Here are the most common and most effective thermogenic ingredients, and the amounts that you should be getting from your fat burner:

  • Caffeine (usually written as caffeine anhydrous) - It's included in pretty much every weight loss pill there is, not only for the stimulant and energy effects it provides, but also because it is proven by research to help you burn fat and stimulate metabolism. A rough estimate of content is that 100mg of caffeine = 1 cup of coffee, so use that as a guide when choosing your fat burner. Just be careful not to overdose - anything over about 600mg/day (including your intake from other supplements, foods and drinks) might result in nasty side effects such as dehydration, rapid heartbeat, excessive sweating, increased blood pressure and worse.
  • Green Tea Extract (Camellia Sinensis) - Probably the second-most used ingredient, green tea extract is a highly effective weight loss supplement. It works by reducing the size of fat cells and increasing norepinephrine - the body's main fat-burning hormone. You will want approximately 200-300mg of standardised polyphenols (the active extract of green tea) per day, so keep in mind the polyphenol percentage when choosing your supplement.
  • Guarana (Paullinia cupana) - A popular ingredient in energy drinks due to its natural caffeine content, guarana has a number of benefits for anyone looking to burn body fat. Not only does it increase energy levels, in enhances mental focus and prolongs physical performance - perfect for longer workouts when dieting. 500-1500mg/day is a generally acceptable dose of guarana.
  • Yerba Mate (Ilex Paraguariensis) - Native to South America, the yerba tree provides similar benefits to the guarana plant, and its' leaves are used to make a beverage much like tea leaves are. Studies have shown significant benefits in cholesterol levels through use of yerba mate as a supplement, and with a natural caffeine content, it is believed to enhance metabolism and reduce fat absorption. Like guarana, look for 500-1500mg in your daily intake.
  • Synephrine (Oxedrine or Citrus Aurantium or Bitter Orange) - As one of the most popular ingredients used in fat burners after ephedra was outlawed, synephrine plays a similar role to ephedra as a stimulant, and is believed to increase fat loss ability, stimulate metabolism, reduce hunger and increase body heat. One of its' main side effects is that it constricts blood vessels, so it will work against nitric oxide supplements, and should be used separately. 4-20mg of synephrine is a valid daily dose.

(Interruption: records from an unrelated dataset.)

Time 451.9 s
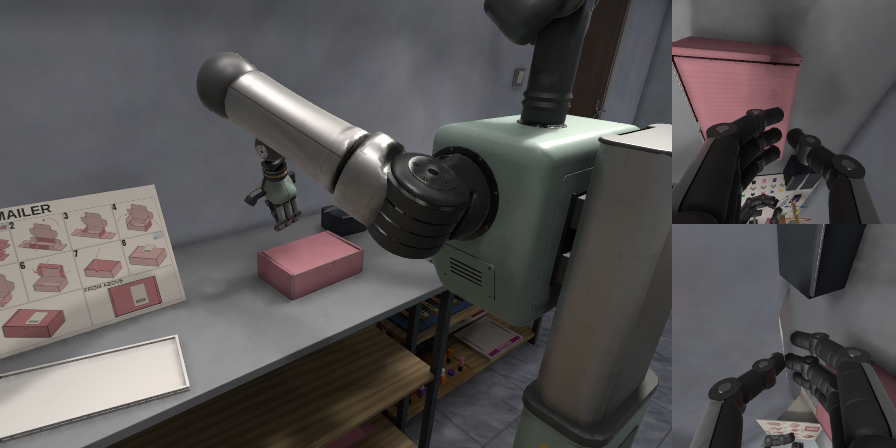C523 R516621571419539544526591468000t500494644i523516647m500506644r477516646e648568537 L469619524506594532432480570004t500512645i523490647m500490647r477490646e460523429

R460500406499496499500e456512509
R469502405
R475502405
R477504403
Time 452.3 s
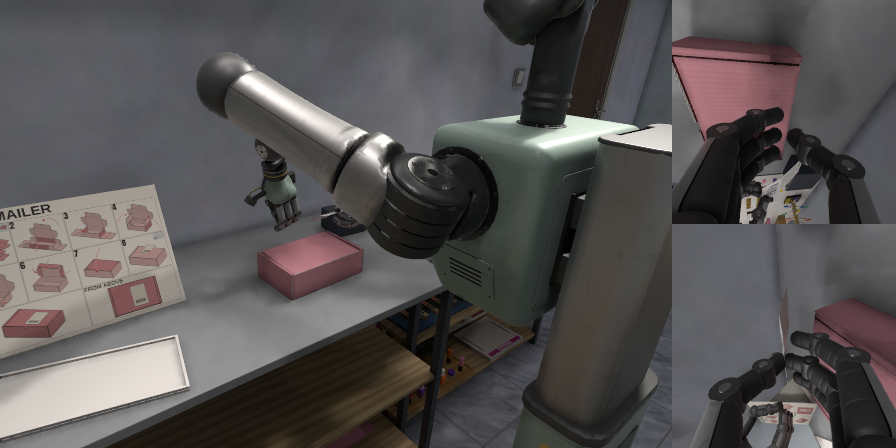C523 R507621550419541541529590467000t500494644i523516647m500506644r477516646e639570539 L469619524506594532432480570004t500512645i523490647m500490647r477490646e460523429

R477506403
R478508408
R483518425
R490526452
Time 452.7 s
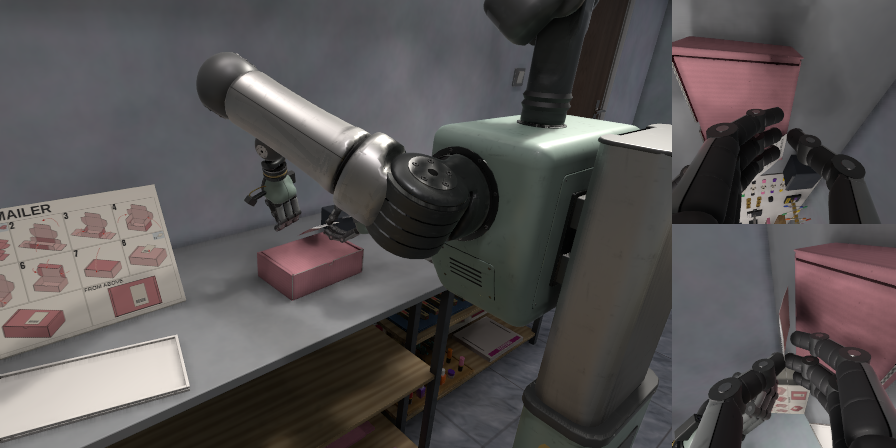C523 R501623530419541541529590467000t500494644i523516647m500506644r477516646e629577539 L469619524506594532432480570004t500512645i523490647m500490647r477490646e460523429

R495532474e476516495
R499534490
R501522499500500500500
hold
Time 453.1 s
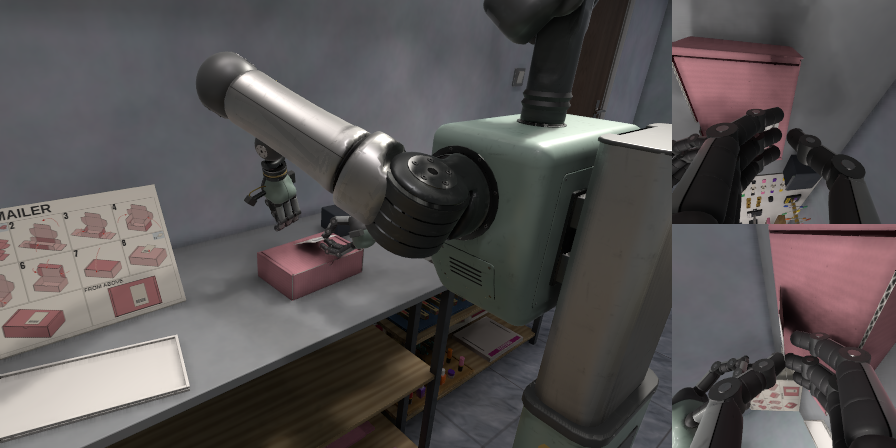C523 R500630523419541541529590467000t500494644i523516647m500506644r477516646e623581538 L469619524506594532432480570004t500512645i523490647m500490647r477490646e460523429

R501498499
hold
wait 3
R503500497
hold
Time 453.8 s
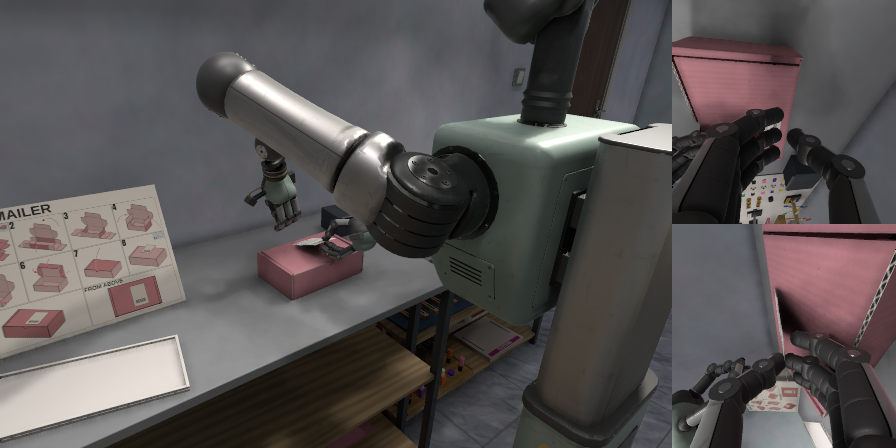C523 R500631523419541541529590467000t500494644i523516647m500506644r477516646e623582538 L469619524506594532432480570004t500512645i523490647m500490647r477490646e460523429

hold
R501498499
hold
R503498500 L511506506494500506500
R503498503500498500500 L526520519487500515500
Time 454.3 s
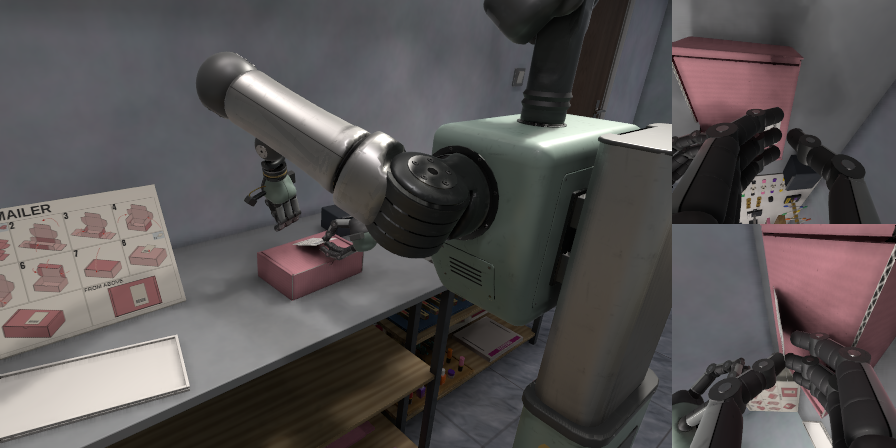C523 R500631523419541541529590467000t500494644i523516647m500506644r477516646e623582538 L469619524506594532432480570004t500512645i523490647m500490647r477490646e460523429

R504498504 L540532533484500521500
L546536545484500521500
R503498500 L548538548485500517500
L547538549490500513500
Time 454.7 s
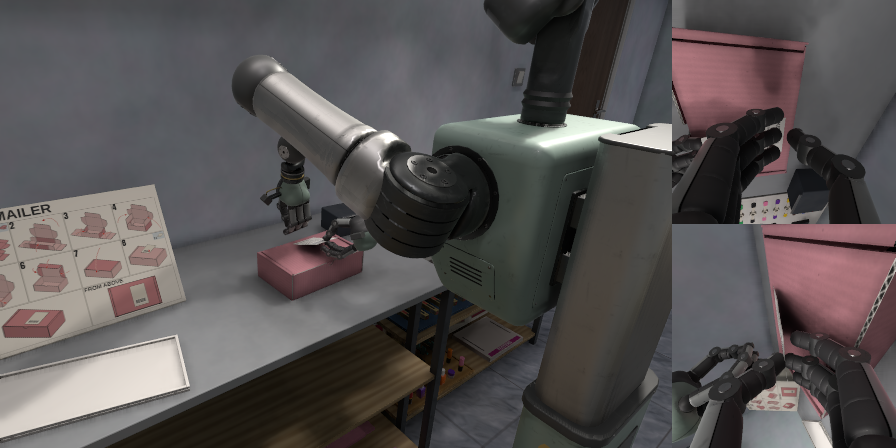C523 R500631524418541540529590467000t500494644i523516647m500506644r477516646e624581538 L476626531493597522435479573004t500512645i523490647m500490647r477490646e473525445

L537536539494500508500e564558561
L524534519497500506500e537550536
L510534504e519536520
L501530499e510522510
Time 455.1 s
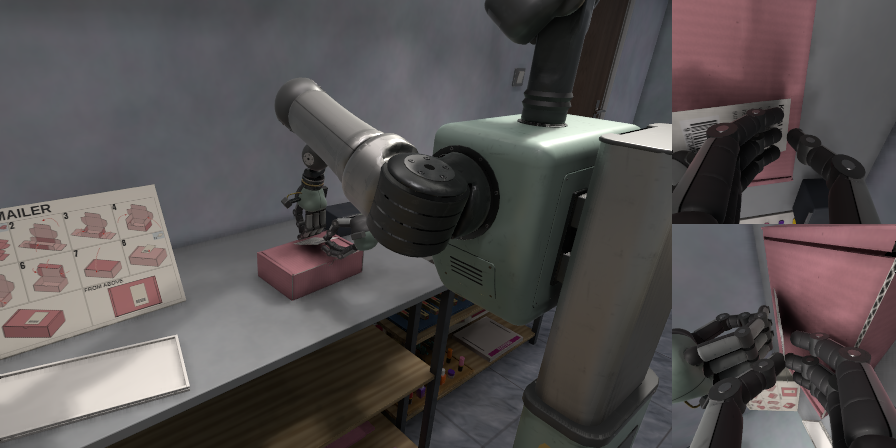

Aside from these main ingredients, there are hundreds of others that are included in thermogenic supplements around the world. Ingredients such as l-carnitine, conjugated linoleic acid (CLA) and 7-keto are others that are beneficial to weight loss also, and any combination of these ingredients will certainly stimulate your metabolism.

Be careful when choosing your fat burner - often supplement companies load them with caffeine and sprinkle a few effective ingredients such as green tea or guarana just so they appear on the label. The most common issue with thermogenics is that the ingredients aren't included at doses high enough to actually work. Check the label for the ingredient dosages and compare them to what a valid daily dose should be. Of course, always follow the directions on the label!

There you have a rundown of what makes a good weight loss supplement. The combination of just a few of these key ingredients should result in some significant improvement to your training intensity, metabolic rate, and your physique. Make sure you combine them with a sensible eating and training program for some great results!